Thin film composite polyamide membranes: parametric study on the influence of synthesis conditions

Abstract

Preparation of thin film composite (TFC) polyamide (PA) membranes by interfacial polymerization (IP) reaction is remarkably sensitive to the interactions between synthesis parameters. Here we report the effect of the simultaneous change in four synthesis parameters, namely monomers concentrations (m-phenylenediamine, MPD, and trimesoyl chloride, TMC), reaction time and curing temperature, on the surface morphology and on the permeation properties of TFC membranes. By varying several synthesis parameters at the same time using a Taguchi robust design (L9 orthogonal arrays), it was found that monomers concentration and curing temperature significantly affected water permeation by creating a substantial change in morphology of the PA films. More importantly, a strong interaction between monomers concentration was observed, which demonstrates the importance of smart adjustment of these parameters in the preparation process.
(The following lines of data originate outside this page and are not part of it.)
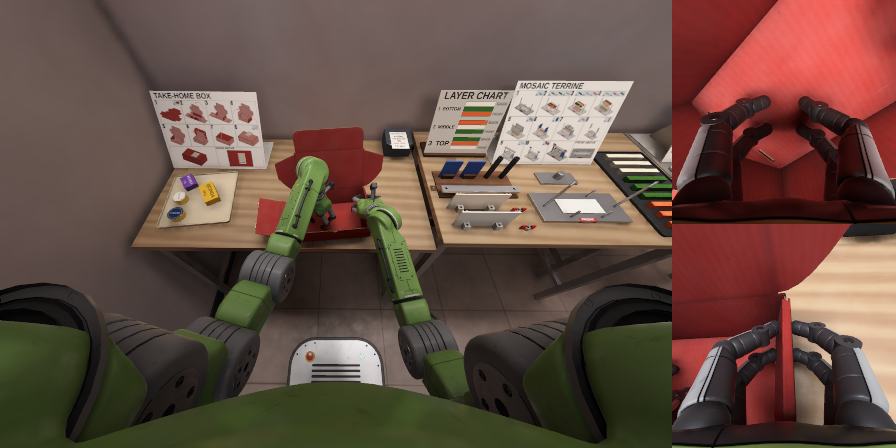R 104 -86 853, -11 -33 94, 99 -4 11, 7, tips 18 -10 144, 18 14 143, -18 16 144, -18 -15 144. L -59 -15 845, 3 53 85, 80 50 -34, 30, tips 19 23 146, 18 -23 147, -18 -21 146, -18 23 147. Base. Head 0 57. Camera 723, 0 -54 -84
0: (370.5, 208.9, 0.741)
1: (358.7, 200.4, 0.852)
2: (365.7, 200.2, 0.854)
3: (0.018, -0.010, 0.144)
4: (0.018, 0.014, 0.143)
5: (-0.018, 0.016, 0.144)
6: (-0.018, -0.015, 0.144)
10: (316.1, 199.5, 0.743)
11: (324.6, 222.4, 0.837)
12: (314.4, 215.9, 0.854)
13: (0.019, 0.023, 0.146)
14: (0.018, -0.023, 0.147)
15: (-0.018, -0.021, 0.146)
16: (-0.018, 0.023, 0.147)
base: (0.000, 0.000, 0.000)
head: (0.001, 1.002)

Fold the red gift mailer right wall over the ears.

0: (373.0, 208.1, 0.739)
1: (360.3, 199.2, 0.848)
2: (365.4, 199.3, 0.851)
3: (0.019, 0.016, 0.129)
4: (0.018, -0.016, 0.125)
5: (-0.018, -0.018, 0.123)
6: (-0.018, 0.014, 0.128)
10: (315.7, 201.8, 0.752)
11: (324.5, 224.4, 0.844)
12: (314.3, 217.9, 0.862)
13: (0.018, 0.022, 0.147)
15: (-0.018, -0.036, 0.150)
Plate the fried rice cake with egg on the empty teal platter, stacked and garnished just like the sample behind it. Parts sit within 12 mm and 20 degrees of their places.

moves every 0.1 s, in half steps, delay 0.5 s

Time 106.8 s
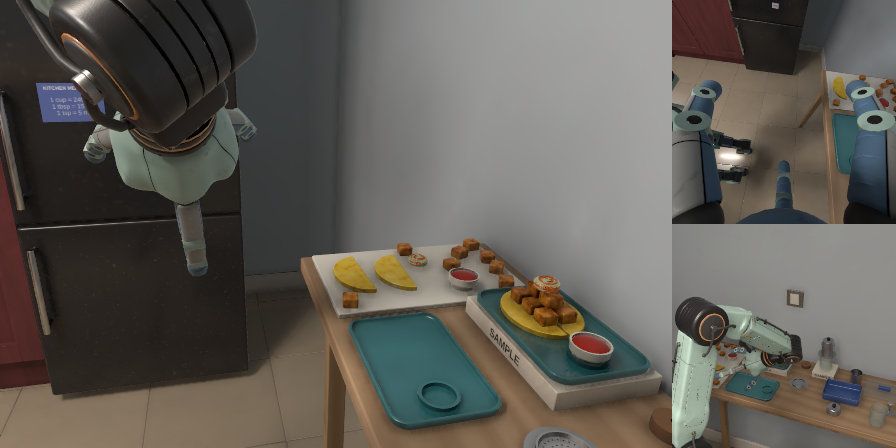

Permeation properties were justified by thickness and by the cross-link density of the synthesized films; the latter was found to be more influential. Based on analysis of variance (ANOVA), the contribution of the synthesis parameters towards change in water permeation was determined as: curing temperature (40.7%) > MPD concentration (28%) ∼ TMC concentration (27.8%) > reaction time (1.9%). The findings will provide valuable guidelines to develop practical low cost, robust and high performance membranes by changing the curing temperature and the monomer concentrations as critical parameters.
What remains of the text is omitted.